Above graphic was originally produced by the curatorial team; they contain images and research (with permissions granted) ​from USHMM, Yad Veshem, Jewish Virtual Library, The Simon Wiesenthal Center, the Anti-Defamation League, and the Encyclopedia of the Holocaust (1990​; I. Gutman, ed.). Information and data in the infographics were fact-checked by Dr. Geoffrey Megargee of the USHMM. For more information, contact Dr. Cary Lane.

The Jacket from Dachau: One Survivor’s Search for Justice, Identity, and Home
Survivors of the Holocaust frequently attribute their ability to avoid death to one main variable: luck. For Benzion Peresecki, the 15 year-old son of a delicatessen owner from Radviliškis, Lithuania, surviving the Holocaust was indeed fortunate, but came at an immense cost.
Within a span of 10 years, Benzion’s father died from a stomach ulcer, his brother was murdered by the Nazis, he was forced into a ghetto, and was imprisoned, beaten, and subjected to forced labor at the Dachau concentration camp. After liberation, Benzion spent five years in a displaced persons camp with his mother, Chiena, who herself survived a death march at the Stutthof concentration camp.
After immigrating to the United States, Benzion fought to re-establish his identity, find justice for his family’s suffering, and create a new home. Throughout his postwar years, no matter where he lived and how many times he moved, he always kept his jacket from Dachau.
Benzion never explained to his family or friends why he brought the jacket with him to New York; in fact, he never told his children that it even existed. However, keeping his jacket is consistent with other resilient actions on his part: his immigration to the United States; his search for a new, meaningful identity despite underemployment and several iterations of his name (he formally changed his name to “Ben Peres” soon after his immigration); his courage coping with the emotional and psychological stress from his traumas; his tenacious search for justice through a decades-long reparations campaign with the German government; and, his determination to support his wife, mother, and two children in New York.

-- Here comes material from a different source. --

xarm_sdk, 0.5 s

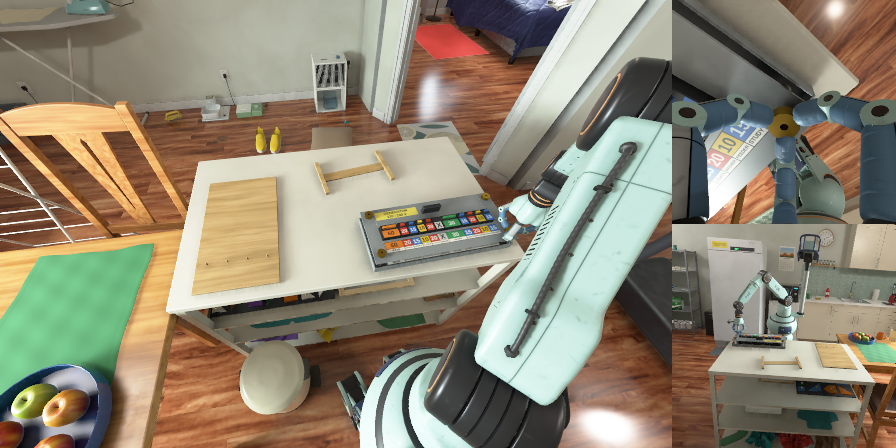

On July 4, 2015, Ben’s jacket, which had been in his closet for 65 years (and 37 years after his death), was discovered at the estate sale of his home in Bellmore, Long Island by a vintage clothing collector named Jillian Eisman. Ms. Eisman’s grandfather served in the Soviet army during World War II, and her brother was killed on 9/11; so, she immediately recognized the jacket as an object of pain, understanding, comfort, and reflection with which the public should engage. She subsequently donated the jacket to the Kupferberg Holocaust Center to ensure that students and the broader community could view the jacket and understand its significance.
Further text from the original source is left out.